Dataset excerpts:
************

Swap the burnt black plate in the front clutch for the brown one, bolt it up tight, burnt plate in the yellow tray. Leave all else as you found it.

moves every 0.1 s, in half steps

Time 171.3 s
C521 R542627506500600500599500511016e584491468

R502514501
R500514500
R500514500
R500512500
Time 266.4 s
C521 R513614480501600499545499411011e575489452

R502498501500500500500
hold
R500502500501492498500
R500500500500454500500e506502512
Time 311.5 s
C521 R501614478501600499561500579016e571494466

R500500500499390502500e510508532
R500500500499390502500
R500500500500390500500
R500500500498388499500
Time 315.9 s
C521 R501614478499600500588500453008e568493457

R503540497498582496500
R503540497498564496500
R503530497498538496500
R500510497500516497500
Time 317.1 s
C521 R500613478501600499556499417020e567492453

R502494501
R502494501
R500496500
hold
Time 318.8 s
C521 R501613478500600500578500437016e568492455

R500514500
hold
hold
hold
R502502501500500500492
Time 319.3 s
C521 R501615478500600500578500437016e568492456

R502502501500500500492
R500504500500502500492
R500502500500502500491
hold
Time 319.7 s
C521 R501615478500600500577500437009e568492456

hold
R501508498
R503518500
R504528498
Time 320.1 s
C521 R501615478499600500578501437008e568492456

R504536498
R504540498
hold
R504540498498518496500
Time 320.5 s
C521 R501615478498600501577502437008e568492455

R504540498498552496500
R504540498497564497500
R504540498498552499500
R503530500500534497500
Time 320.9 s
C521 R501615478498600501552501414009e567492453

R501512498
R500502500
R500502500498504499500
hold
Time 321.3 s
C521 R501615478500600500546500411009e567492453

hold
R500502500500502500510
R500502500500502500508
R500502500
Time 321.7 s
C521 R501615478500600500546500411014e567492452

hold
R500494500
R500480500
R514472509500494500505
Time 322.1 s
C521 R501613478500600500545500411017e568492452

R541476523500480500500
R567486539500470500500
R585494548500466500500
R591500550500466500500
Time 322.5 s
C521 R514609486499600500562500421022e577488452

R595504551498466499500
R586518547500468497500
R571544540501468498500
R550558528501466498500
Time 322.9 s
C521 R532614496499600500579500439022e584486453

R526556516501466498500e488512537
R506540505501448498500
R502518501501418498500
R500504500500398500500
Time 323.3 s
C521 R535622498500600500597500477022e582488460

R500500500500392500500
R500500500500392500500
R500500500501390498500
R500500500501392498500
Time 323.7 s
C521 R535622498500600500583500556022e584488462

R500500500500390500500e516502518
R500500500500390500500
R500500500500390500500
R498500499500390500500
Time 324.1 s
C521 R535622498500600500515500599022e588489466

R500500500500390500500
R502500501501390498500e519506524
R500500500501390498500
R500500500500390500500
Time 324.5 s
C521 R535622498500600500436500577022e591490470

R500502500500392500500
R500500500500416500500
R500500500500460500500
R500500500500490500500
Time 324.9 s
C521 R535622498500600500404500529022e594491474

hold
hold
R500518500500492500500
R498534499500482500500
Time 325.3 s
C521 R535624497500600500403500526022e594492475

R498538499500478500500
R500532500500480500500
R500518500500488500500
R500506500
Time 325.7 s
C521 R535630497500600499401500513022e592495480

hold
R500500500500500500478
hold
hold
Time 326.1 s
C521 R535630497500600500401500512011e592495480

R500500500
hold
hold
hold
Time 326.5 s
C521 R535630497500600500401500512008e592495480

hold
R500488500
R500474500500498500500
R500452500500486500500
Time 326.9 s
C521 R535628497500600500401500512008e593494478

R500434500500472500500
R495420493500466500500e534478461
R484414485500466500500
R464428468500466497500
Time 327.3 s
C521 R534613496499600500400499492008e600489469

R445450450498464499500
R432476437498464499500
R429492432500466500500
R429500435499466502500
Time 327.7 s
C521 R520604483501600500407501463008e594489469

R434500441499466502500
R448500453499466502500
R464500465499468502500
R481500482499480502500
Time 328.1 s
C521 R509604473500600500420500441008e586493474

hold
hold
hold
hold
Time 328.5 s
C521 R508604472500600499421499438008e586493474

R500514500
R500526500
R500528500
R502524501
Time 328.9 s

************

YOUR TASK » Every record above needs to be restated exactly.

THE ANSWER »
Swap the burnt black plate in the front clutch for the brown one, bolt it up tight, burnt plate in the yellow tray. Leave all else as you found it.

moves every 0.1 s, in half steps

Time 171.3 s
C521 R542627506500600500599500511016e584491468

R502514501
R500514500
R500514500
R500512500
Time 266.4 s
C521 R513614480501600499545499411011e575489452

R502498501500500500500
hold
R500502500501492498500
R500500500500454500500e506502512
Time 311.5 s
C521 R501614478501600499561500579016e571494466

R500500500499390502500e510508532
R500500500499390502500
R500500500500390500500
R500500500498388499500
Time 315.9 s
C521 R501614478499600500588500453008e568493457

R503540497498582496500
R503540497498564496500
R503530497498538496500
R500510497500516497500
Time 317.1 s
C521 R500613478501600499556499417020e567492453

R502494501
R502494501
R500496500
hold
Time 318.8 s
C521 R501613478500600500578500437016e568492455

R500514500
hold
hold
hold
R502502501500500500492
Time 319.3 s
C521 R501615478500600500578500437016e568492456

R502502501500500500492
R500504500500502500492
R500502500500502500491
hold
Time 319.7 s
C521 R501615478500600500577500437009e568492456

hold
R501508498
R503518500
R504528498
Time 320.1 s
C521 R501615478499600500578501437008e568492456

R504536498
R504540498
hold
R504540498498518496500
Time 320.5 s
C521 R501615478498600501577502437008e568492455

R504540498498552496500
R504540498497564497500
R504540498498552499500
R503530500500534497500
Time 320.9 s
C521 R501615478498600501552501414009e567492453

R501512498
R500502500
R500502500498504499500
hold
Time 321.3 s
C521 R501615478500600500546500411009e567492453

hold
R500502500500502500510
R500502500500502500508
R500502500
Time 321.7 s
C521 R501615478500600500546500411014e567492452

hold
R500494500
R500480500
R514472509500494500505
Time 322.1 s
C521 R501613478500600500545500411017e568492452

R541476523500480500500
R567486539500470500500
R585494548500466500500
R591500550500466500500
Time 322.5 s
C521 R514609486499600500562500421022e577488452

R595504551498466499500
R586518547500468497500
R571544540501468498500
R550558528501466498500
Time 322.9 s
C521 R532614496499600500579500439022e584486453

R526556516501466498500e488512537
R506540505501448498500
R502518501501418498500
R500504500500398500500
Time 323.3 s
C521 R535622498500600500597500477022e582488460

R500500500500392500500
R500500500500392500500
R500500500501390498500
R500500500501392498500
Time 323.7 s
C521 R535622498500600500583500556022e584488462

R500500500500390500500e516502518
R500500500500390500500
R500500500500390500500
R498500499500390500500
Time 324.1 s
C521 R535622498500600500515500599022e588489466

R500500500500390500500
R502500501501390498500e519506524
R500500500501390498500
R500500500500390500500
Time 324.5 s
C521 R535622498500600500436500577022e591490470

R500502500500392500500
R500500500500416500500
R500500500500460500500
R500500500500490500500
Time 324.9 s
C521 R535622498500600500404500529022e594491474

hold
hold
R500518500500492500500
R498534499500482500500
Time 325.3 s
C521 R535624497500600500403500526022e594492475

R498538499500478500500
R500532500500480500500
R500518500500488500500
R500506500
Time 325.7 s
C521 R535630497500600499401500513022e592495480

hold
R500500500500500500478
hold
hold
Time 326.1 s
C521 R535630497500600500401500512011e592495480

R500500500
hold
hold
hold
Time 326.5 s
C521 R535630497500600500401500512008e592495480

hold
R500488500
R500474500500498500500
R500452500500486500500
Time 326.9 s
C521 R535628497500600500401500512008e593494478

R500434500500472500500
R495420493500466500500e534478461
R484414485500466500500
R464428468500466497500
Time 327.3 s
C521 R534613496499600500400499492008e600489469

R445450450498464499500
R432476437498464499500
R429492432500466500500
R429500435499466502500
Time 327.7 s
C521 R520604483501600500407501463008e594489469

R434500441499466502500
R448500453499466502500
R464500465499468502500
R481500482499480502500
Time 328.1 s
C521 R509604473500600500420500441008e586493474

hold
hold
hold
hold
Time 328.5 s
C521 R508604472500600499421499438008e586493474

R500514500
R500526500
R500528500
R502524501
Time 328.9 s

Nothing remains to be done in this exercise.